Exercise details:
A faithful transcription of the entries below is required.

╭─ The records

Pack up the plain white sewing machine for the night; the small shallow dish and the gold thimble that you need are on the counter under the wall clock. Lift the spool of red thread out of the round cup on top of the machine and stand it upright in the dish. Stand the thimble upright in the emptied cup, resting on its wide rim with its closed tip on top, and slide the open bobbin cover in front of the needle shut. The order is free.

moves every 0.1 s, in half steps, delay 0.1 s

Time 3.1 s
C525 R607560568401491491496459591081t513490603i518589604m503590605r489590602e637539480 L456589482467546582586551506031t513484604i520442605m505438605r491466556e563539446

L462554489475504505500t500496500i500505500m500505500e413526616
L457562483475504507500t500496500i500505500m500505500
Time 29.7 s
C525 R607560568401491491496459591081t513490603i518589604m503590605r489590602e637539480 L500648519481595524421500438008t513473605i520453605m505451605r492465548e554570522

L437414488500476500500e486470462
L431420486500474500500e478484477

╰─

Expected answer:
Pack up the plain white sewing machine for the night; the small shallow dish and the gold thimble that you need are on the counter under the wall clock. Lift the spool of red thread out of the round cup on top of the machine and stand it upright in the dish. Stand the thimble upright in the emptied cup, resting on its wide rim with its closed tip on top, and slide the open bobbin cover in front of the needle shut. The order is free.

moves every 0.1 s, in half steps, delay 0.1 s

Time 3.1 s
C525 R607560568401491491496459591081t513490603i518589604m503590605r489590602e637539480 L456589482467546582586551506031t513484604i520442605m505438605r491466556e563539446

L462554489475504505500t500496500i500505500m500505500e413526616
L457562483475504507500t500496500i500505500m500505500
Time 29.7 s
C525 R607560568401491491496459591081t513490603i518589604m503590605r489590602e637539480 L500648519481595524421500438008t513473605i520453605m505451605r492465548e554570522

L437414488500476500500e486470462
L431420486500474500500e478484477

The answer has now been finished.